Architecture Highlights

Performance

  • RLS policies indexed for fast filtering
  • Feed ranking uses candidate pools (500 posts max)
  • Harmony calculation batched daily, not per-request
  • Metrics updated via triggers (no N+1 queries)

Security

  • All tables have RLS enabled
  • Service role used only in Edge Functions
  • Anon key safe for client exposure
  • Audit log captures sensitive actions
  • Blocks enforced bidirectionally

Scalability

  • Stateless Edge Functions (Deno runtime)
  • Postgres with connection pooling
  • Materialized views ready for feed caching
  • Trending results cacheable (15-min TTL)

Next Steps

Immediate

  1. Build Flutter client Onboarding, feeds, posting, blocking
  2. User signup flow Profile creation + trust state initialization
  3. Deploy to production Push migrations, deploy functions
  4. Schedule harmony cron Daily recalculation at 2 AM
  5. Write transparency pages "How Reach Works", "Rules"

Soon After

  1. Admin tooling Report review, trending overrides
  2. Security audit RLS bypass testing, SQL injection review
  3. Load testing Feed performance under 10k users
  4. Data export/deletion GDPR compliance
  5. Beta launch Invite-only testing

Future Enhancements

  1. ML-based tone detection Replace pattern matching
  2. Read completion tracking Factor into ranking
  3. Post view logging Dwell time analysis
  4. Analytics dashboard Harmony trends, category health
  5. A/B testing framework Optimize calm velocity parameters

Files Created

Database

  • supabase/migrations/20260106000001_core_identity_and_boundaries.sql
  • supabase/migrations/20260106000002_content_and_engagement.sql
  • supabase/migrations/20260106000003_moderation_and_trust.sql
  • supabase/migrations/20260106000004_row_level_security.sql
  • supabase/migrations/20260106000005_trending_system.sql
  • supabase/seed/seed_categories.sql

Edge Functions

  • supabase/functions/_shared/supabase-client.ts
  • supabase/functions/_shared/tone-detection.ts
  • supabase/functions/_shared/validation.ts
  • supabase/functions/_shared/ranking.ts
  • supabase/functions/_shared/harmony.ts
  • supabase/functions/publish-post/index.ts
  • supabase/functions/publish-comment/index.ts
  • supabase/functions/block/index.ts
  • supabase/functions/report/index.ts
  • supabase/functions/feed-personal/index.ts
  • supabase/functions/feed-sojorn/index.ts
  • supabase/functions/trending/index.ts
  • supabase/functions/calculate-harmony/index.ts

Documentation

  • README.md Project overview
  • ARCHITECTURE.md How boundaries are enforced
  • HOW_SHARP_SPEECH_STOPS.md Tone gating deep dive
  • PROJECT_STATUS.md What's done, what's next
  • DEPLOYMENT.md Deployment guide
  • SUMMARY.md This file

Metrics for Success

When Sojorn is working:

  • Users pause before posting (friction is working)
  • Block rate is low (< 1% of connections)
  • Save-to-like ratio is high (thoughtful engagement)
  • Trending is diverse (no single voice dominates)
  • Average harmony grows (community trust increases)
  • Report rate is low (< 0.1% of posts)
  • Report accuracy is high (> 80% validated)

Final Note

This backend encodes calm as infrastructure, not aspiration.

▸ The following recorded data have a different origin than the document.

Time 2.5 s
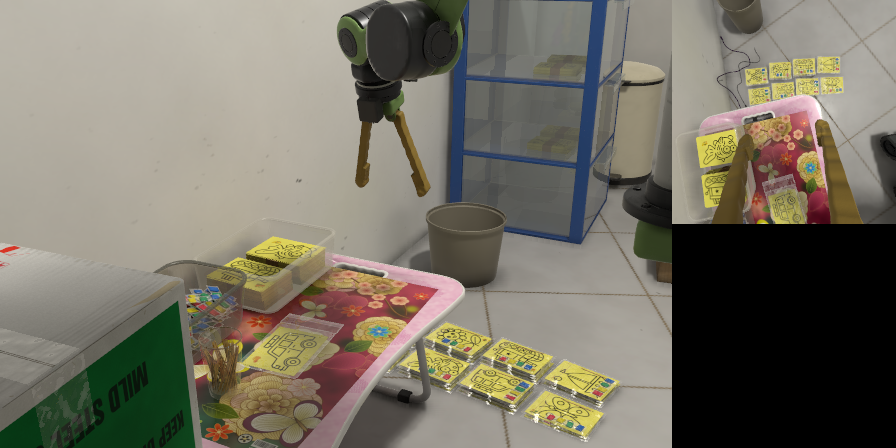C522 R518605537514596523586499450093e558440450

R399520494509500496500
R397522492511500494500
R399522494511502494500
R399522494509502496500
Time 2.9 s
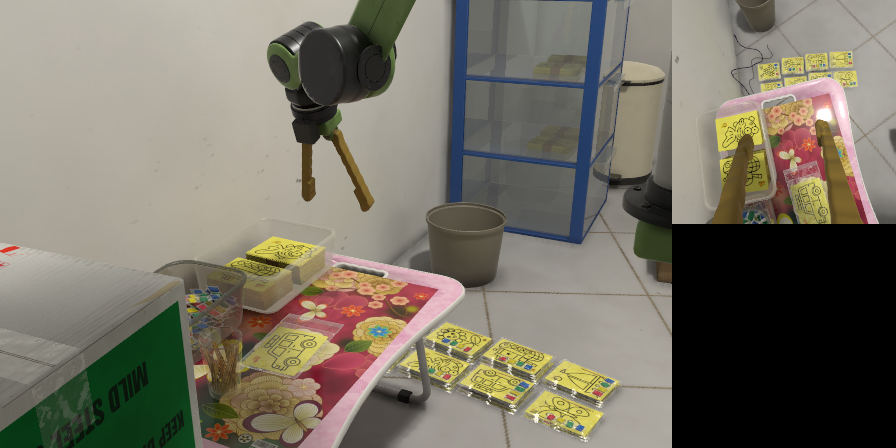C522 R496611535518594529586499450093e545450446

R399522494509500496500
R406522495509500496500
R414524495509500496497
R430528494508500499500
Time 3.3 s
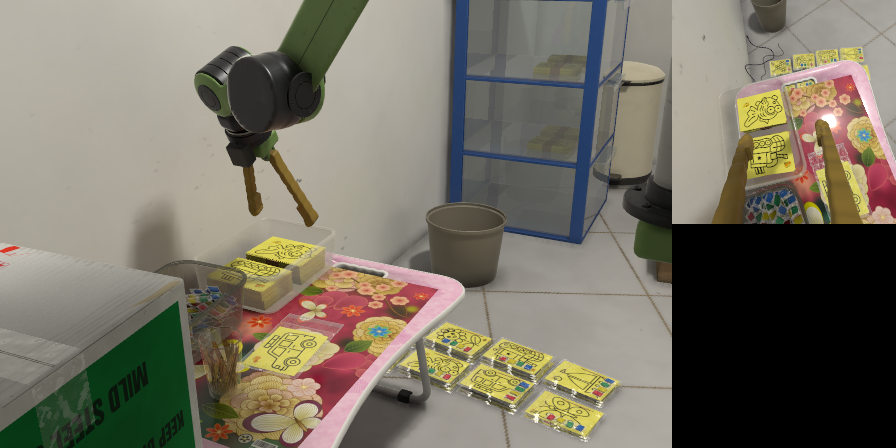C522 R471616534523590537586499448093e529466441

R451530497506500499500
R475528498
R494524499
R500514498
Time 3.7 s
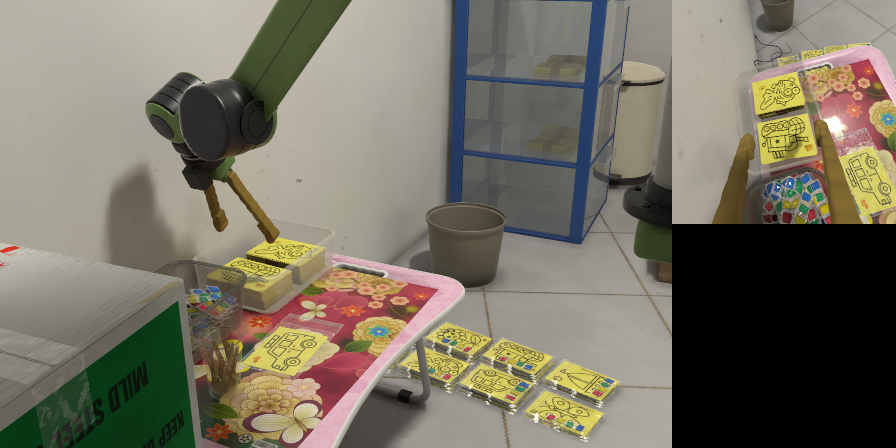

The database will not allow:

  • Unwanted replies
  • Viral hostility
  • Invisible blocking
  • Unconsented conversations
  • Permanent influence
  • Opaque reach changes

Sojorn is structurally incapable of being an outrage machine.

Now build the client that makes this calm accessible.


Backend complete. Ready for frontend integration.